Information source: Mirati Therapeutics Inc.
ClinicalTrials.gov processed this data on August 23, 2015
Link to the current ClinicalTrials.gov record.

Condition(s) targeted: Breast Cancer; Lung Cancer; Pulmonary Cancer; Non-Small-Cell Lung Carcinoma; Prostate Cancer; Prostatic Cancer; Gastric Cancer; Stomach Cancer

Intervention: MGCD0103 & Docetaxel (Drug)

Phase: Phase 1

Status: Terminated

Sponsored by: Mirati Therapeutics Inc.

Official(s) and/or principal investigator(s):
Gregory Reid, MSc, MBA, Study Director, Affiliation: MethylGene Inc.

Summary

The purpose of this study is to test the combination of an experimental drug known as MGCD0103 given along with an FDA-approved drug called docetaxel.
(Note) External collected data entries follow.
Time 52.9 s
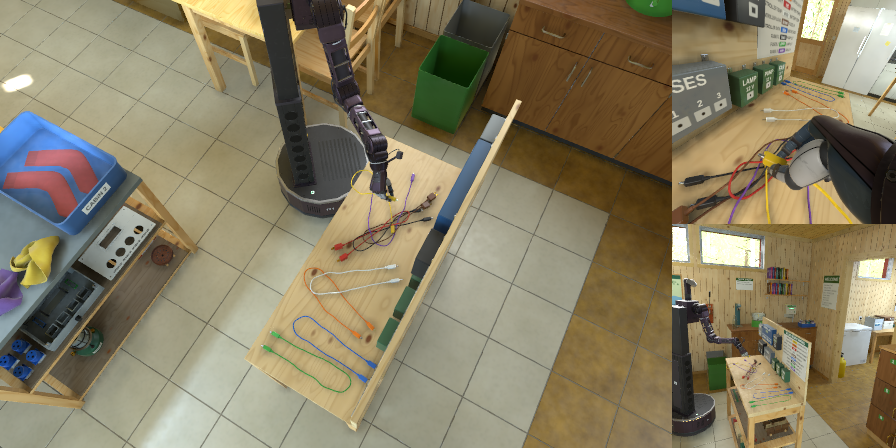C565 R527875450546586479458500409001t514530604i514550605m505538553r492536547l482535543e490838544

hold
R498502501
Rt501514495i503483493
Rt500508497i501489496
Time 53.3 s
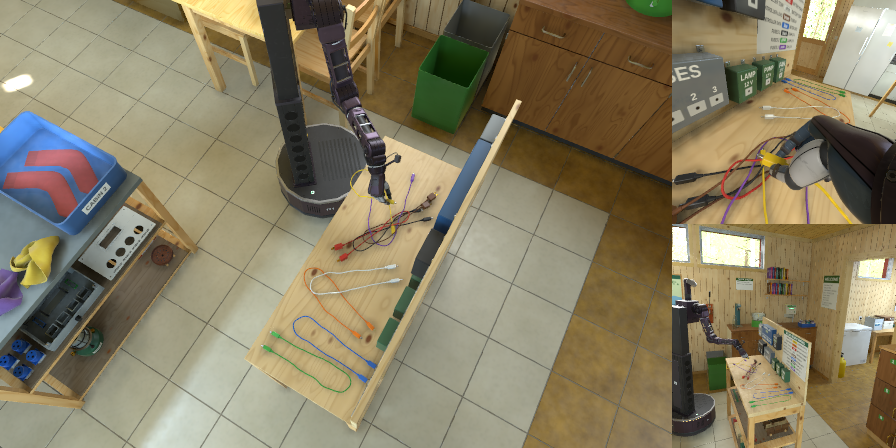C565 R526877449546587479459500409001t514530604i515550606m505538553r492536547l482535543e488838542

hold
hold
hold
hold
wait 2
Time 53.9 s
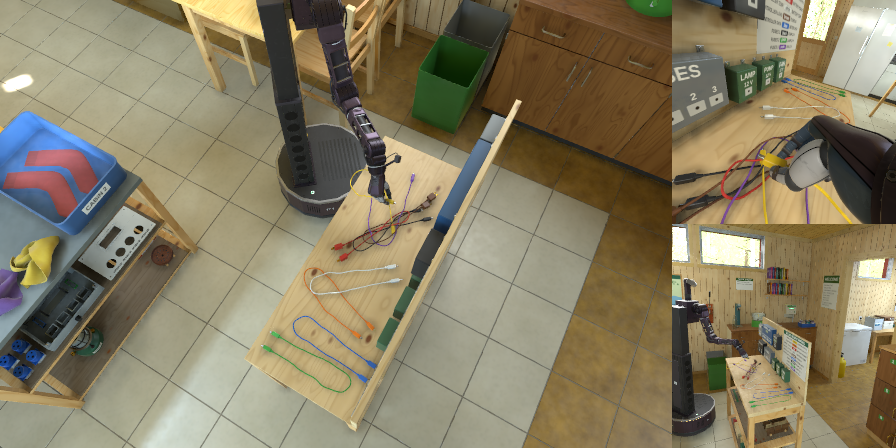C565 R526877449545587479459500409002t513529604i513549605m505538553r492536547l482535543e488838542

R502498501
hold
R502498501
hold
This is a Phase 1 study that will look at different doses of MGCD0103 given along with docetaxel in order to better understand the effects (positive and negative) of this combination on the subject's body and disease. The study would like to find the following information:

- How long MGCD0103 and docetaxel stay in the subject's body;

- What effects, good and/or bad, MGCD0103 and docetaxel have on the subject and on

his/her cancer; and

- If the genetic and chemical make-up of the subject's blood cells and tumor cells play a

role in how you respond or do not respond to MGCD0103 and docetaxel.

Clinical Details

Official title: A Phase 1, Open-Label, Dose-Escalation Trial to Evaluate the Safety, Pharmacokinetics, and Pharmacodynamics of MGCD0103 (MG-0103) in Combination With Docetaxel (Taxotere) in Subjects With Advanced Solid Malignancies

Study design: Allocation: Non-Randomized, Endpoint Classification: Safety Study, Intervention Model: Single Group Assignment, Masking: Open Label, Primary Purpose: Treatment

Primary outcome:

To determine the maximum tolerated dose (MTD), dose limiting toxicities (DLTs), and safety profile of escalating doses of orally administered MGCD0103 in combination with two fixed doses (60 mg/m2 and 75 mg/m2) of IV docetaxel.

To assess the plasma pharmacokinetics (PK) of MGCD0103 (and/or its metabolites) and IV docetaxel administered in combination.

To evaluate potential pharmacodynamic (PD) effects of orally administered MGCD0103 in combination with IV docetaxel.

To determine the overall tumor response of orally administered MGCD0103 in combination with IV docetaxel according to Response Evaluation Criteria in Solid Tumors (RECIST) methodology.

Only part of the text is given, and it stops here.